While the CSL schema in its current form seems adequate for dealing with non-dropping particles in European and Arabic names, I feel some aspects of interpretation need to be reviewed:

In a nutshell, I argue that “van den”, “al-” and friends are genuine non-dropping particles, but “La” and possibly a few others are not and are best seen as parts of a single multipart last name (just like “Van” in Belgian or American names, e.g., “Van Rompuy”).

The following is copied from https://forums.zotero.org/discussion/30974/2/any-idea-why-an-a-author-comes-last-in-the-bibliography/:

Certain names start with non-dropping particles, where “non-dropping” means these particles have to appear in in-text citations (“van den Keere”, “al-Hakim”) but may or may not be dropped in a bibliography for sorting (“al-Hakim, Tawfiq” [sort under “H”], “van den Keere, Pieter” [sort under “K”]), or sorting and display (“Hakim, Tawfiq al-”, “Keere, Pieter van den”).

The Chicago Manual clearly recommends the sort-and-display variant (16e: 8.10, 8.14, 16.71, 16.76); that’s why I would argue that all CSL Chicago styles should switch to `demote-non-dropping-particle="display-and-sort"`.

By contrast, any last name that does not function this way, i.e., where elements are never removed from the front for purposes of sorting or display, or in other words, where the last name is always used in one and the same form only throughout a document, both in text and in a bibliography, should be parsed as one multipart last name.

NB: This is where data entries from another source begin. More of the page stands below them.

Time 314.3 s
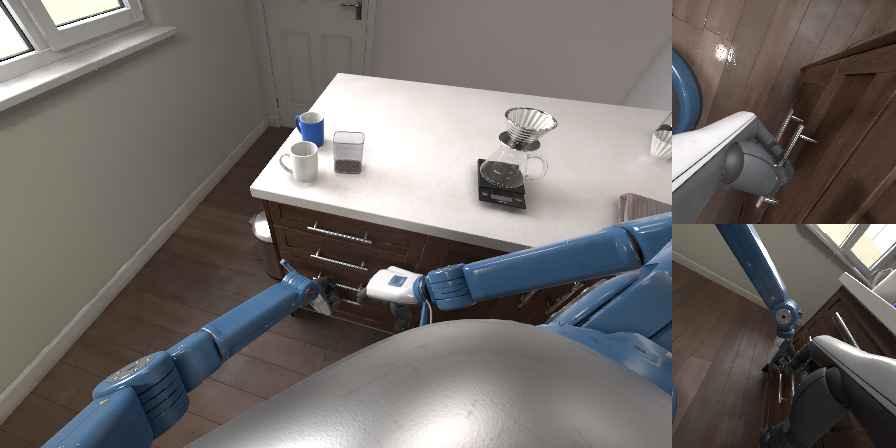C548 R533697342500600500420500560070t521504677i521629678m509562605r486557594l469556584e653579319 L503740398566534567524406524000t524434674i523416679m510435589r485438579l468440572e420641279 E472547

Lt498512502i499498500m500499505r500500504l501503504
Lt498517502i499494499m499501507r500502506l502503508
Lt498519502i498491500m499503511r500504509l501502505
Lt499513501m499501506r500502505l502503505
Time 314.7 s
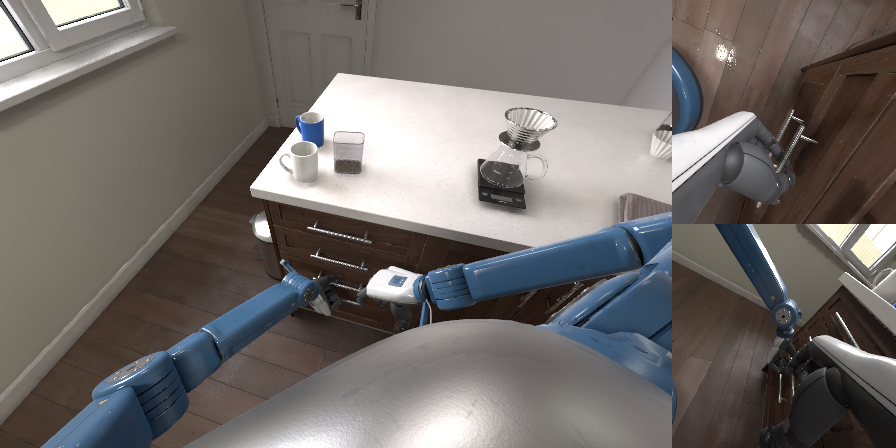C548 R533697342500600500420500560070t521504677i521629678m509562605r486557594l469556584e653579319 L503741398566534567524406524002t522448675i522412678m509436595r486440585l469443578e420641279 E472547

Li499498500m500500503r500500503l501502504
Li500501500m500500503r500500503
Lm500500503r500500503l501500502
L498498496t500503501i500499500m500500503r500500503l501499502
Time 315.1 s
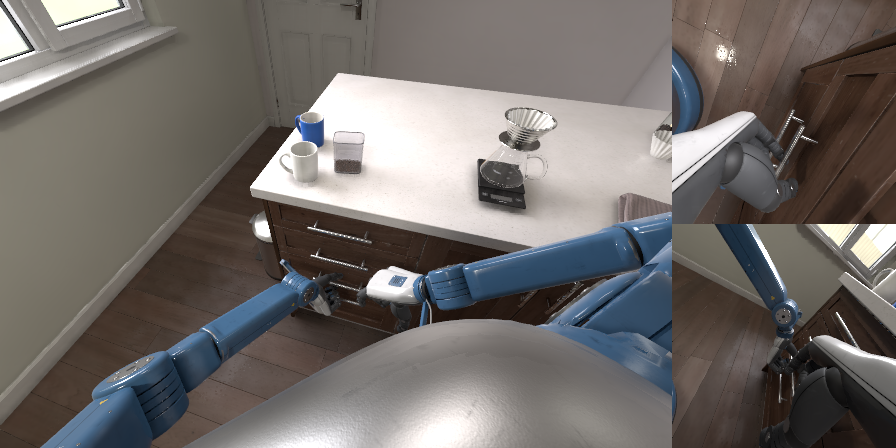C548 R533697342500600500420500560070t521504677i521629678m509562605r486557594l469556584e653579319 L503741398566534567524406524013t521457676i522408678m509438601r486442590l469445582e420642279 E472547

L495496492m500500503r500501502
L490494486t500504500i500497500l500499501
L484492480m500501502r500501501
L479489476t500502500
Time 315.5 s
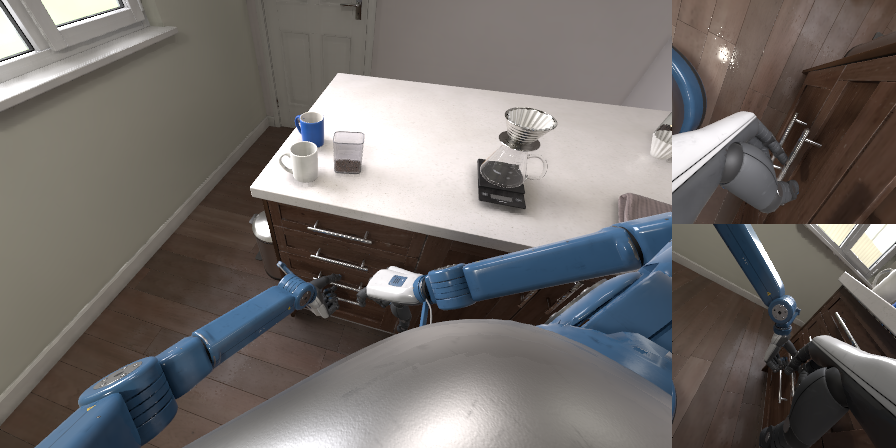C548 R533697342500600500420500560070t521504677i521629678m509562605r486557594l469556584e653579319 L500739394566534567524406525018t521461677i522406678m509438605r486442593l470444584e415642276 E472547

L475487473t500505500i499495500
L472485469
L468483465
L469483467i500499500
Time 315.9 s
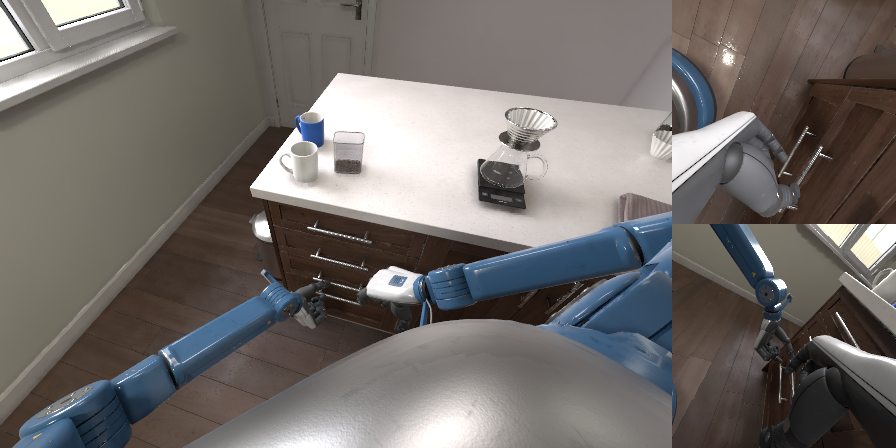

For example, I would argue that “La Fontaine” should be understood, contra the examples given in http://docs.citationstyles.org/en/stable/specification.html, as one single multipart last name, since “Fontaine” never seems to be used alone, neither for sorting nor display (I’ve sometimes seen “Fontaine” used as a crossreference pointing to “La Fontaine”, but that’s nothing currently implemented in CSL anyway).

Parsing such “immutable” last names as multipart last names will most likely take care of all “potential objections to demoting the particle when demote-non-dropping-particle="display-and-sort" is applied for European name formatting” [fbennett] referred to earlier in this thread.

If this seems acceptable so far, it would also mean that some of citeproc-js’s parsing rules need to be reviewed, e.g., the one on “La”. Protecting such names by wrapping them in double quotation marks would serve as a workaround, of course.

On the other hand, if a genuine need is felt to have more flexibility, e.g., allowing different settings for demoting various individual groups of non-dropping-particles (e.g., “al-” vs. “van den” vs. “La”) we’d have to discuss an extension of the CSL schema – but currently I don’t really think that’s necessary.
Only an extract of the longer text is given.